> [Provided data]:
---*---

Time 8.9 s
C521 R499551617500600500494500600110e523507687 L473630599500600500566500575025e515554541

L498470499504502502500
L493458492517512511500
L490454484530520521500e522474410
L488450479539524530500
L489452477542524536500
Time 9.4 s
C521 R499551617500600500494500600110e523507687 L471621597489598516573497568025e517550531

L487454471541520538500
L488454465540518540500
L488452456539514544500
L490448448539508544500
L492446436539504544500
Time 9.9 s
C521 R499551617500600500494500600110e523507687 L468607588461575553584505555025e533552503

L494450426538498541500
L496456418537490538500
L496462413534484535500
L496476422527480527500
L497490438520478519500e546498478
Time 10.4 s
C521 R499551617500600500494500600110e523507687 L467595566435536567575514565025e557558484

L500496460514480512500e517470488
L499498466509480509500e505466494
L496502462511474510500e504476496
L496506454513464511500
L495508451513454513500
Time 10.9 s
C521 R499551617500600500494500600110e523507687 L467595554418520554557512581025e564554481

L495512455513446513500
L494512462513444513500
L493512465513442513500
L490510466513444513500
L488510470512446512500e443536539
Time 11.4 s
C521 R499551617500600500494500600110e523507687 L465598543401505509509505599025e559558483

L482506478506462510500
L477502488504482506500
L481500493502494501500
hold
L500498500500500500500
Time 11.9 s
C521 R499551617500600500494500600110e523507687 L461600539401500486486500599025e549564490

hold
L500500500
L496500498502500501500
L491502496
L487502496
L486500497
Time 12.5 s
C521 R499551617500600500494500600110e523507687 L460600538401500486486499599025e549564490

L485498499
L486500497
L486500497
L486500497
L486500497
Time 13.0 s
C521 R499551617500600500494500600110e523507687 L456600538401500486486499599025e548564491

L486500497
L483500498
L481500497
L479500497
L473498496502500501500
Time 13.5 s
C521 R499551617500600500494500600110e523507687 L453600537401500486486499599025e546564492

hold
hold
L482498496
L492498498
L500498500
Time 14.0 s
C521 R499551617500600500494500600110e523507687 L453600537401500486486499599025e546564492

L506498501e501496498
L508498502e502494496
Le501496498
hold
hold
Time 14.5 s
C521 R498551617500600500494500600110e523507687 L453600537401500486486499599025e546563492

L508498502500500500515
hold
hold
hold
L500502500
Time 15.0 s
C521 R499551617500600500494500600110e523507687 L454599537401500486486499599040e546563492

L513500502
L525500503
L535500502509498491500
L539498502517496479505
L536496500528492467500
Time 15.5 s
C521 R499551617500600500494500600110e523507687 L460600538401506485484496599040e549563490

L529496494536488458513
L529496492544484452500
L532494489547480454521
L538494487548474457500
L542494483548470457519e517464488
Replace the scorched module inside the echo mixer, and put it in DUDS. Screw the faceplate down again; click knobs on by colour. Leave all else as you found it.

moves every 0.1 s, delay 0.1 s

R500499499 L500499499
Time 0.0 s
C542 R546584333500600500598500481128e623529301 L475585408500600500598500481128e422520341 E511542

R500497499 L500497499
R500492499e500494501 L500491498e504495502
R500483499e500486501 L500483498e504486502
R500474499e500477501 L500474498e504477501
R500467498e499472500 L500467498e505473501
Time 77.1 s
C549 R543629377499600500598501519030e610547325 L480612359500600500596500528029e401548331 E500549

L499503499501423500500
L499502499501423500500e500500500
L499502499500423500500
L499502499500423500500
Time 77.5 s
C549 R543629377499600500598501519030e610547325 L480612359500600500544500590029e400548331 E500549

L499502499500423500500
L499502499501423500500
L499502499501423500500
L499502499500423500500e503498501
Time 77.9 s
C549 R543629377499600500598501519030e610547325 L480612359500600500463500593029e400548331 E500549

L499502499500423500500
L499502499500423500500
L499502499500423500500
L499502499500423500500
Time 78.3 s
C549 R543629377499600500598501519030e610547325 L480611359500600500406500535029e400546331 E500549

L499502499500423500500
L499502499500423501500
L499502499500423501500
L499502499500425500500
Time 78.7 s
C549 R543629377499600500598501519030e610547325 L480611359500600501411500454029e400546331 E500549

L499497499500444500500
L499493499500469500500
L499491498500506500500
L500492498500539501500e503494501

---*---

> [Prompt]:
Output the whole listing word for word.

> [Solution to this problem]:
Time 8.9 s
C521 R499551617500600500494500600110e523507687 L473630599500600500566500575025e515554541

L498470499504502502500
L493458492517512511500
L490454484530520521500e522474410
L488450479539524530500
L489452477542524536500
Time 9.4 s
C521 R499551617500600500494500600110e523507687 L471621597489598516573497568025e517550531

L487454471541520538500
L488454465540518540500
L488452456539514544500
L490448448539508544500
L492446436539504544500
Time 9.9 s
C521 R499551617500600500494500600110e523507687 L468607588461575553584505555025e533552503

L494450426538498541500
L496456418537490538500
L496462413534484535500
L496476422527480527500
L497490438520478519500e546498478
Time 10.4 s
C521 R499551617500600500494500600110e523507687 L467595566435536567575514565025e557558484

L500496460514480512500e517470488
L499498466509480509500e505466494
L496502462511474510500e504476496
L496506454513464511500
L495508451513454513500
Time 10.9 s
C521 R499551617500600500494500600110e523507687 L467595554418520554557512581025e564554481

L495512455513446513500
L494512462513444513500
L493512465513442513500
L490510466513444513500
L488510470512446512500e443536539
Time 11.4 s
C521 R499551617500600500494500600110e523507687 L465598543401505509509505599025e559558483

L482506478506462510500
L477502488504482506500
L481500493502494501500
hold
L500498500500500500500
Time 11.9 s
C521 R499551617500600500494500600110e523507687 L461600539401500486486500599025e549564490

hold
L500500500
L496500498502500501500
L491502496
L487502496
L486500497
Time 12.5 s
C521 R499551617500600500494500600110e523507687 L460600538401500486486499599025e549564490

L485498499
L486500497
L486500497
L486500497
L486500497
Time 13.0 s
C521 R499551617500600500494500600110e523507687 L456600538401500486486499599025e548564491

L486500497
L483500498
L481500497
L479500497
L473498496502500501500
Time 13.5 s
C521 R499551617500600500494500600110e523507687 L453600537401500486486499599025e546564492

hold
hold
L482498496
L492498498
L500498500
Time 14.0 s
C521 R499551617500600500494500600110e523507687 L453600537401500486486499599025e546564492

L506498501e501496498
L508498502e502494496
Le501496498
hold
hold
Time 14.5 s
C521 R498551617500600500494500600110e523507687 L453600537401500486486499599025e546563492

L508498502500500500515
hold
hold
hold
L500502500
Time 15.0 s
C521 R499551617500600500494500600110e523507687 L454599537401500486486499599040e546563492

L513500502
L525500503
L535500502509498491500
L539498502517496479505
L536496500528492467500
Time 15.5 s
C521 R499551617500600500494500600110e523507687 L460600538401506485484496599040e549563490

L529496494536488458513
L529496492544484452500
L532494489547480454521
L538494487548474457500
L542494483548470457519e517464488
Replace the scorched module inside the echo mixer, and put it in DUDS. Screw the faceplate down again; click knobs on by colour. Leave all else as you found it.

moves every 0.1 s, delay 0.1 s

R500499499 L500499499
Time 0.0 s
C542 R546584333500600500598500481128e623529301 L475585408500600500598500481128e422520341 E511542

R500497499 L500497499
R500492499e500494501 L500491498e504495502
R500483499e500486501 L500483498e504486502
R500474499e500477501 L500474498e504477501
R500467498e499472500 L500467498e505473501
Time 77.1 s
C549 R543629377499600500598501519030e610547325 L480612359500600500596500528029e401548331 E500549

L499503499501423500500
L499502499501423500500e500500500
L499502499500423500500
L499502499500423500500
Time 77.5 s
C549 R543629377499600500598501519030e610547325 L480612359500600500544500590029e400548331 E500549

L499502499500423500500
L499502499501423500500
L499502499501423500500
L499502499500423500500e503498501
Time 77.9 s
C549 R543629377499600500598501519030e610547325 L480612359500600500463500593029e400548331 E500549

L499502499500423500500
L499502499500423500500
L499502499500423500500
L499502499500423500500
Time 78.3 s
C549 R543629377499600500598501519030e610547325 L480611359500600500406500535029e400546331 E500549

L499502499500423500500
L499502499500423501500
L499502499500423501500
L499502499500425500500
Time 78.7 s
C549 R543629377499600500598501519030e610547325 L480611359500600501411500454029e400546331 E500549

L499497499500444500500
L499493499500469500500
L499491498500506500500
L500492498500539501500e503494501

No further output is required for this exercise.